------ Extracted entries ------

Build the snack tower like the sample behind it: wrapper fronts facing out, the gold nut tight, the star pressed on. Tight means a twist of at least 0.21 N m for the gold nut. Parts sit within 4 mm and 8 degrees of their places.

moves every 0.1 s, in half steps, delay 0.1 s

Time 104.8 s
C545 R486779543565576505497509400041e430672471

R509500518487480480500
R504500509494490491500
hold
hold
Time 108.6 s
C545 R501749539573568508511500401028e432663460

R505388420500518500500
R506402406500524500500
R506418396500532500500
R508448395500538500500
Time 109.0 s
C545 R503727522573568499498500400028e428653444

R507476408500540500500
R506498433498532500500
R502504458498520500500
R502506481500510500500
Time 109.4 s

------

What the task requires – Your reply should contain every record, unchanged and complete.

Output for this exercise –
Build the snack tower like the sample behind it: wrapper fronts facing out, the gold nut tight, the star pressed on. Tight means a twist of at least 0.21 N m for the gold nut. Parts sit within 4 mm and 8 degrees of their places.

moves every 0.1 s, in half steps, delay 0.1 s

Time 104.8 s
C545 R486779543565576505497509400041e430672471

R509500518487480480500
R504500509494490491500
hold
hold
Time 108.6 s
C545 R501749539573568508511500401028e432663460

R505388420500518500500
R506402406500524500500
R506418396500532500500
R508448395500538500500
Time 109.0 s
C545 R503727522573568499498500400028e428653444

R507476408500540500500
R506498433498532500500
R502504458498520500500
R502506481500510500500
Time 109.4 s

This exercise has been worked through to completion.